For example, our indices are [n_train: n_train+n_val] when using split="val". As the shuffle=False, the idx sampler is SequentialSampler(Subset(data_container, indices)). Notice that this sampler produces indices in range [0, n_val].
super().__init__(
data_container, ## here is the full set.
sampler=batch_sampler,
collate_fn=lambda x: collate(x, data_container),
pin_memory=True, # load on CPU push to GPU
**kwargs
)
as shown in this code snippet, the "dataset" passed to the DataLoader is the full dataset. Then, the iterator of data loader would take sample according to the indices provided by the sampler. As illustrated above, the sampler produces indices in range [0, n_val]. Therefore, it actually takes data from a subset of training part.
class CustomDataLoader(DataLoader):
def __init__(
self, data_container, batch_size, indices, shuffle, seed=None, **kwargs
):
if shuffle:
generator = torch.Generator()
if seed is not None:
generator.manual_seed(seed)
idx_sampler = SubsetRandomSampler(indices, generator)
else:
idx_sampler = SequentialSampler(Subset(data_container, indices))
batch_sampler = BatchSampler(
idx_sampler, batch_size=batch_size, drop_last=False
)
# Note: a bug here if we do not use subset.
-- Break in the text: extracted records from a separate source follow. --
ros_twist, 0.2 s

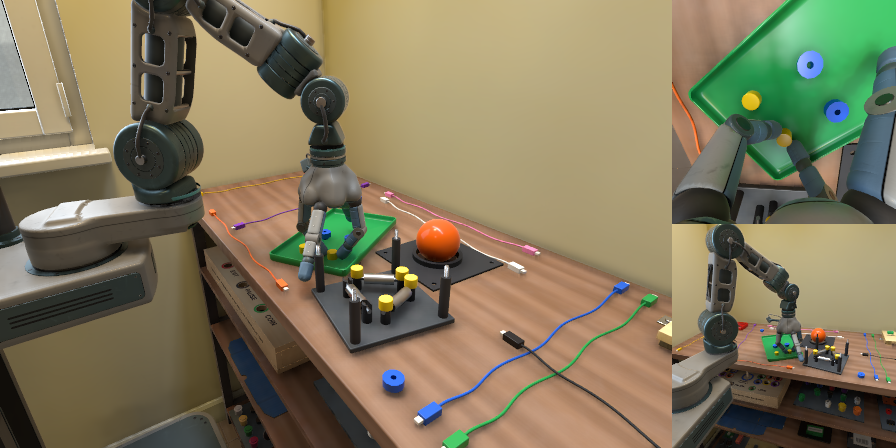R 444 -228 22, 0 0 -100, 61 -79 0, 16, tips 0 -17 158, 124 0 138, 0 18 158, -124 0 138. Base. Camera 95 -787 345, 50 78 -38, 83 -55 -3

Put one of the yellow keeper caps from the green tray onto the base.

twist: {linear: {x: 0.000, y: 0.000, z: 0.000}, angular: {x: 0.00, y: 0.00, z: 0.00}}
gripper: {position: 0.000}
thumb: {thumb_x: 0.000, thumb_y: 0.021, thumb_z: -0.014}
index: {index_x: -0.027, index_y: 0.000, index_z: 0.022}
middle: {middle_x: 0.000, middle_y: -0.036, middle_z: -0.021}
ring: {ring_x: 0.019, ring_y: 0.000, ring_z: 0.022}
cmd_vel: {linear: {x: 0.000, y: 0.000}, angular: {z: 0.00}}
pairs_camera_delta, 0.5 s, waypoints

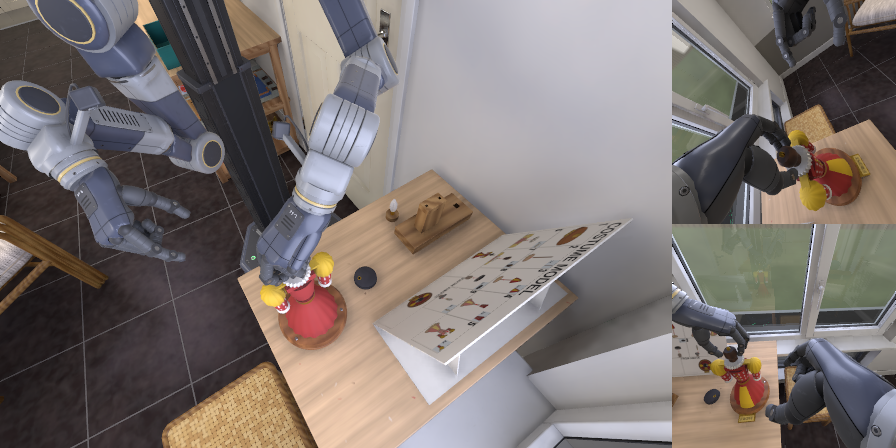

# Sequential sampler on subset returns index like (0, 1, 2, 3...)
# However, the returned index is on the full data.
# If we do not take Subset here, it uses data from training subset.
dataset = data_container if shuffle else Subset(data_container, indices)
super().__init__(
dataset ,
sampler=batch_sampler,
collate_fn=data_container.collate_fn,
pin_memory=True, # load on CPU push to GPU
**kwargs
)